Put a reverse proxy (Caddy/nginx) in front for TLS once a domain is attached.
Scheduling
A single idempotent command runs the whole pipeline and is safe to invoke as
often as you like — it only polls sources that are due (per each source's
poll_interval_minutes), only classifies articles the model hasn't seen, and
rebuilds the current day's brief:
python3 -m goodnews cycle # poll due -> classify new -> rebuild today's brief
python3 -m goodnews cycle --force # poll every active source regardless of interval
python3 -m goodnews cycle --no-classify # skip the LLM step (e.g. model box offline)
A systemd timer runs it every 15 minutes. Unit files live in deploy/:
sudo install -d /etc/goodnews
sudo install -m 644 deploy/goodnews.env.example /etc/goodnews/goodnews.env # then edit
sudo install -m 644 deploy/goodnews.service deploy/goodnews.timer /etc/systemd/system/
sudo systemctl daemon-reload
sudo systemctl enable --now goodnews.timer
systemctl list-timers goodnews.timer # when it next runs
journalctl -u goodnews.service -f # watch cycle output
/etc/goodnews/goodnews.env supplies GOODNEWS_LLM_BASE_URL, GOODNEWS_LLM_MODEL,
and GOODNEWS_DB to the scheduled run. The timer uses Persistent=true, so a
run missed while the machine was off is caught up on the next boot.
Next Steps
- Run the poller for a few days and inspect which sources produce useful candidates.

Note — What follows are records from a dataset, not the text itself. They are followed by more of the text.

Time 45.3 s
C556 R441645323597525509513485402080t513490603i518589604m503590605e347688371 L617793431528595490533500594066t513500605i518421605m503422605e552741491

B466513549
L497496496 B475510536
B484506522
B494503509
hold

- Add source-level quality notes and deactivate noisy feeds.
- Replace or supplement
heuristic-v0with a local model classifier. - Add a daily brief builder that selects 5 items using scores and source diversity.
- Add a small web/API layer once the ingest data looks trustworthy.
Local Model Configuration
The classify command expects an OpenAI-compatible local chat-completions server.
You can pass settings directly:
python3 -m goodnews classify --base-url http://127.0.0.1:1234/v1 --model gpt-oss --limit 10
Or use environment variables:
export GOODNEWS_LLM_BASE_URL=http://127.0.0.1:1234/v1
export GOODNEWS_LLM_MODEL=gpt-oss
python3 -m goodnews classify --limit 10
classify rewrites the current score/reason row for selected candidates. rescore can restore the fast heuristic scores.